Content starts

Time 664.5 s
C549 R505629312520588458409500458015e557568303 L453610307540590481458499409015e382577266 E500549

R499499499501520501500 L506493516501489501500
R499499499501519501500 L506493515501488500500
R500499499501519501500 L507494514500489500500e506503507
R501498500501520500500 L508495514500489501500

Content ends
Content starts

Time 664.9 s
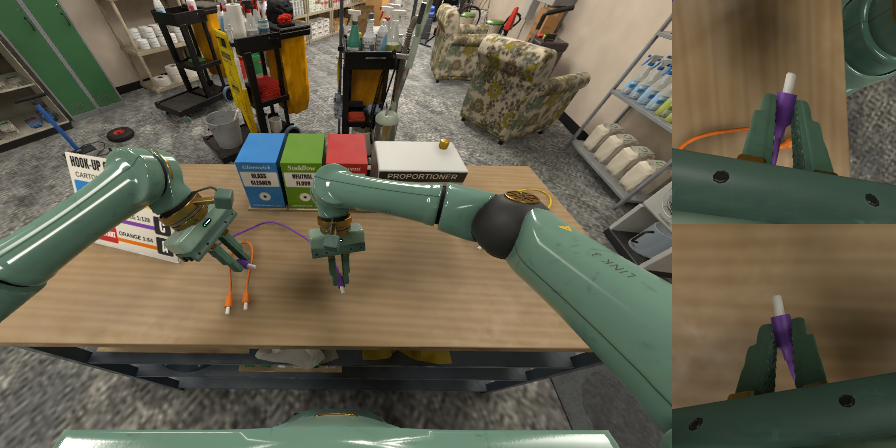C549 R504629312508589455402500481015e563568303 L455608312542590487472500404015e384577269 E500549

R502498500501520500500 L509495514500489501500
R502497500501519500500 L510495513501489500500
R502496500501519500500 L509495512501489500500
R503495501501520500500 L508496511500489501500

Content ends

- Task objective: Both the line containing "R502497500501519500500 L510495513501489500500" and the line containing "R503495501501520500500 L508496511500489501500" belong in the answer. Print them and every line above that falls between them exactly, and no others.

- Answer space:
R502497500501519500500 L510495513501489500500
R502496500501519500500 L509495512501489500500
R503495501501520500500 L508496511500489501500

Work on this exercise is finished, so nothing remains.